WeWork is an amazing business. They are a phenomenon. There are a lot of reasons why WeWork attained the valuation it currently has — which many consider crazy. It was reported last week that the valuation was being slashed — but it is still crazy even at half the price.
The first question worth asking is why WeWork was originally valued at $47 billion.
WeWork does a lot of stuff right. Aside from being exceptional at presenting themselves to both the capital markets and the market at large, flexibility is right and what tenants are demanding. Services delivered as part of being a broader property offering is right. Community is right. And providing workspace catering specifically for the millennial work force is spot-on.

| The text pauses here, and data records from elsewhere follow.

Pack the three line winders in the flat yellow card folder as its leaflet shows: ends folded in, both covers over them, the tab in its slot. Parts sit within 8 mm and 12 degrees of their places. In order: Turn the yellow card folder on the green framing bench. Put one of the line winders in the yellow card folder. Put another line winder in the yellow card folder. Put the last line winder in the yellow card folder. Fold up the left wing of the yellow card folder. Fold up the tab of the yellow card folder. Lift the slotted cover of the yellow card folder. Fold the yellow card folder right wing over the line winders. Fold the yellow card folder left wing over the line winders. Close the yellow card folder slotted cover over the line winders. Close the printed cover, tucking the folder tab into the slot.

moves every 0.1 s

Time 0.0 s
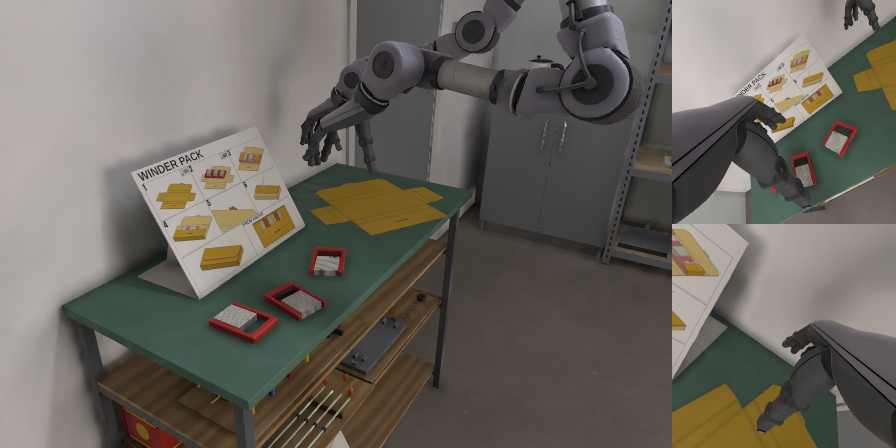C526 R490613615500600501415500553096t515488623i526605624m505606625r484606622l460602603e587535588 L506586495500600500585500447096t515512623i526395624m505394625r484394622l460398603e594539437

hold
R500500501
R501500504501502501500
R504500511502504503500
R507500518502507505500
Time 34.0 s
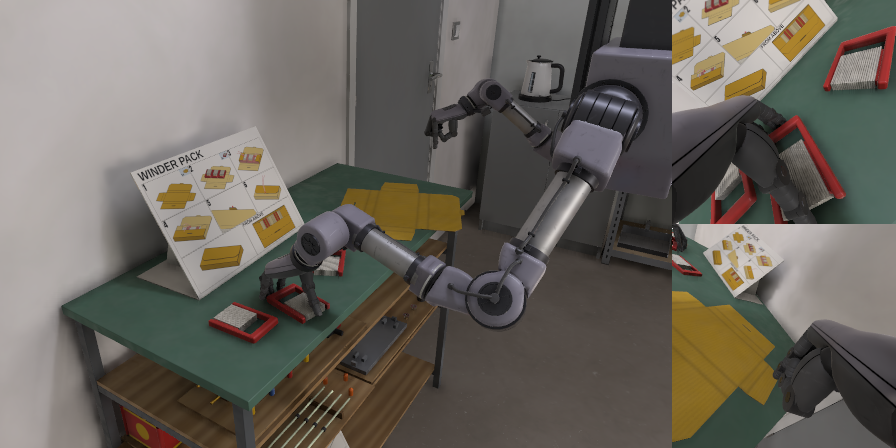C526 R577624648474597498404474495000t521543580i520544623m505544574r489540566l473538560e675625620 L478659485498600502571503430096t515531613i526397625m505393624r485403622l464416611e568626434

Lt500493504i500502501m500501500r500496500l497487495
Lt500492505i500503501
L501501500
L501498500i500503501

Given the fact that flexible workspace will become 20 to 30 percent of all commercial real-estate (from 5 percent as it is now) provides a lot of headroom for growth. This opportunity validates the high WeWork valuation. It is indisputable that offering more flexible terms and smaller spaces in commercial real estate has a higher yield per square foot. However, delivering services and term rights for these services diminishes this high yield because of service overhead. In trying to land grab for this opportunity, which could potentially be 20 to 30 percent of a trillion-dollar market, it has gotten a lot of stuff wrong.
1) To tackle the cost of servicing smaller and shorter-term leases, automation is critical. WeWork has focused on maximizing utilization of their space but have not automated business processes. This has resulted in a massive service overhead to manage their 250,000 customers globally.

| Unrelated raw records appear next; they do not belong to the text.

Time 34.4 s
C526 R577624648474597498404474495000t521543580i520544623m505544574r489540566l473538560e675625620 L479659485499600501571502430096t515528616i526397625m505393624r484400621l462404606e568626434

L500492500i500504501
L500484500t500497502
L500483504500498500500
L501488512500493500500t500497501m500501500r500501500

2) WeWork’s rent-in is approximately $150 million a month and their rent-out is approximately $140 million a month. This is before they pay their approximately 10,000 employees plus fit-out costs. Being design-led (one of their competitive advantages) comes with a heavy depreciation overhead. The bigger issue is that when you have a business the size of WeWork that doesn’t cover its costs through its core business, it becomes a very big ship to turn around. The only way for WeWork to get their business model up to par is to either increase the charge to their customers by a factor of two or three or restructure all of their leases. There is precedent for this, as it was done by Regus (now IWG) only one year after floating their business in the early 2000s. It will be harder now as there are technologies that will help landlords to manage flexibility themselves.

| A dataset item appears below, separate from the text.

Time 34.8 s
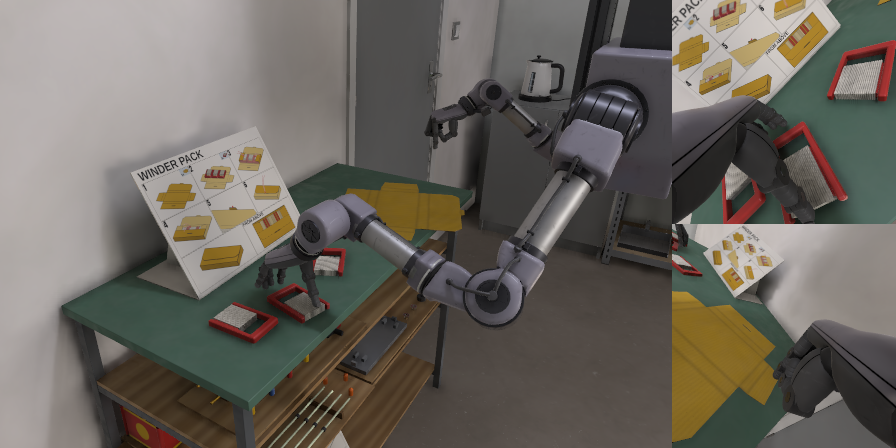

3) WeWork very often claims that they are a lot like Amazon (who once had an unprofitable business), claiming that once they grew their business to scale, they would make money. However, WeWork is the opposite. Amazon couldn’t scale their business fast enough to produce enough income to pay for that infrastructure. WeWork, on the other hand, has scaled and acquired enormous liabilities without building for scale and automated. As such, they have no capability to utilize redundant infrastructure to create a profitable enterprise.
4) WeWork is not a technology business. While they have been aggressively acquiring technology enterprises in an attempt to build an eco-system, there is no WeWork technology platform that either helps WeWork run their business in an automated way or improves their customer experience. Recent conversations that I’ve had with multiple WeWork customers say that the technology platform offered to their community has not changed in five years.
5) Landlords are not going to sit back and be dis-intermediated by an operator. The capability to offer flexibility, services, amenities and community to tenants is getting easier for landlords. Landlords are acquiring the capability to not only match but create a better offering than WeWork. (I’m slightly biased because I’m helping them to do this.)
The commercial real-estate industry needed to be disrupted. Commercial landlords need to be more focused on creating a better tenant experience and on maximizing value for the communities that they have built within their spaces. WeWork has proven that this demand is real and that change must happen. But, the right business model for the delivery of a product that meets these requirements has not been delivered by them. I hope that WeWork is successful and survives to deliver on the promise that flexibility, services, and community will make businesses of all sizes more productive.
My view is that there will be a role for landlords to offer flexibility themselves and there will be a role for operators like WeWork, IWG, Servcorp and Industrious.
Despite the great things WeWork has done for the flexible workspace industry, their land-grab-at-all-costs may prove to be their peril.
Marcus Moufarrige is the former COO of Servcorp and founder of ility, a tech platform to offer flexibility for landlords through automation.